Служба в артиллерийском департаменте. – Дело о лафетах. – Злоупотребления. – Продажа казенного чугуна.
В 1824 г., оставя строевую службу, поступил я в артиллерийский департамент, куда и прибыл в сентябре, именно в такое время, когда великий князь Михаил Павлович поручил полковнику Жуковскому произвести подробную ревизию дел оного по всем отделениям. Состав департамента был следующим: вице-директор генерал-майор Гогель; начальники отделений: 1-го – Разсалович, 2-го – действительный статский советник Воронин, 3-го – Горев, 4-го – Петров, 5-го – Фатьянов и 6-го – Трохимовский; правитель дел – Павлов. Для испытания поручена была мне поверка счетов по нескольким книгам, находившимся для обревизования по 1-му отделению. Едва я успел сделать небольшое число черновых замечаний по оным, как умер Разсалович, и мне приказано вступить в управление 1-м отделением.

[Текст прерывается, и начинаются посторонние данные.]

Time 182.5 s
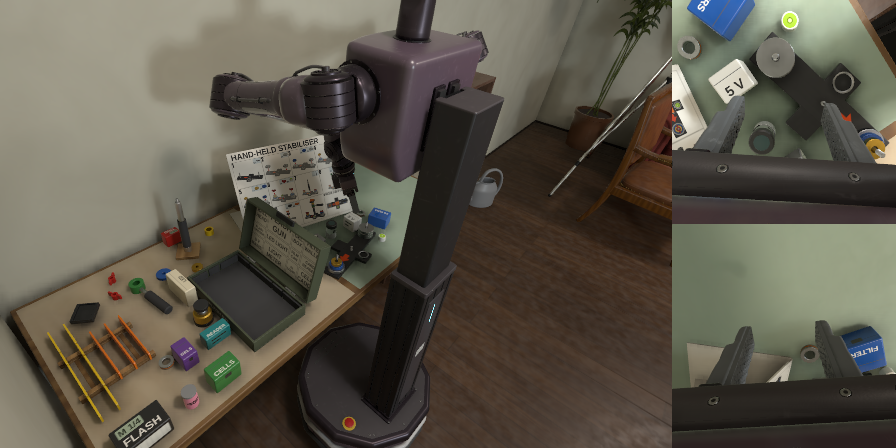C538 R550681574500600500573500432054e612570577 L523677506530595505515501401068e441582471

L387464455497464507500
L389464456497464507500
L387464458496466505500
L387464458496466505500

Первое знакомство мое с делами этого отделения ужаснуло меня совершенно. Едва ли возможно представить себе тот хаос, который был допущен во всех департаментских распоряжениях. Достаточно, чтобы вполне обнаружить оный, сказать, что с 1821 г., когда правительство для соображений потребовало приблизительные сведения о количестве лафетов, состоящих под орудиями в крепостях и требующих исправлений и ремонта, завязалась переписка об общем числе крепостей и укреплений, снабженных орудиями, и когда после двухлетних справок и выписок в совместном докладе департаментов артиллерийского и инженерного представили государю через начальника штаба князя Волконского доклад по сему предмету, то в нем пропущено было около двадцати крепостей и укреплений, в том числе половина имеющих свои положенные штаты.
Ревизия, производившаяся полковником Жуковским уже около четырех месяцев, продолжалась еще только по 1-му отделению, и великий князь Михаил Павлович беспрестанно требовал ускорения и подробного к себе представления, что открыто; в первых же днях управления моего отделением Жуковский не окончательно еще представил около 300 листов замечаний своих о важнейших беспорядках и злоупотреблениях более нежели по 300 предметам, им открытых.
Генерал Гогель, человек, прослывший ученым, показавшийся мне сначала характера благородного и справедливым, по обстоятельствам увлечен был к допущению беспорядков и к прикрытию даже зла. За все оказанное мной ему уважение и преданность он заплатил мне самой злейшей неблагодарностью. Великий князь передал Гогелю представленные Жуковским замечания, требуя на них объяснений, а тот, невзирая на недавнее мое поступление в департамент, возложил этот труд лично на меня. Отправляя безостановочно течение настоящих дел, я должен был в одно и то же время давать и объяснения, делая выборки более чем из тысячи дел, чтобы как-нибудь найти и средства к оправданию департамента, прибегая нередко к всевозможным софизмам для опровержения выводов Жуковского.
Здесь-то я в первый раз увидел явное и усильственное прикрытие и даже потворство злоупотреблениям окружных и некоторых артиллерийских начальников крепостей. Первое место между таковыми занимали полковники: Швензон, начальник финляндского округа, Девель, начальник бобруйского крепостного штата, и затем шли начальники киевского округа и начальники штатов ближайших крепостей к Петербургу.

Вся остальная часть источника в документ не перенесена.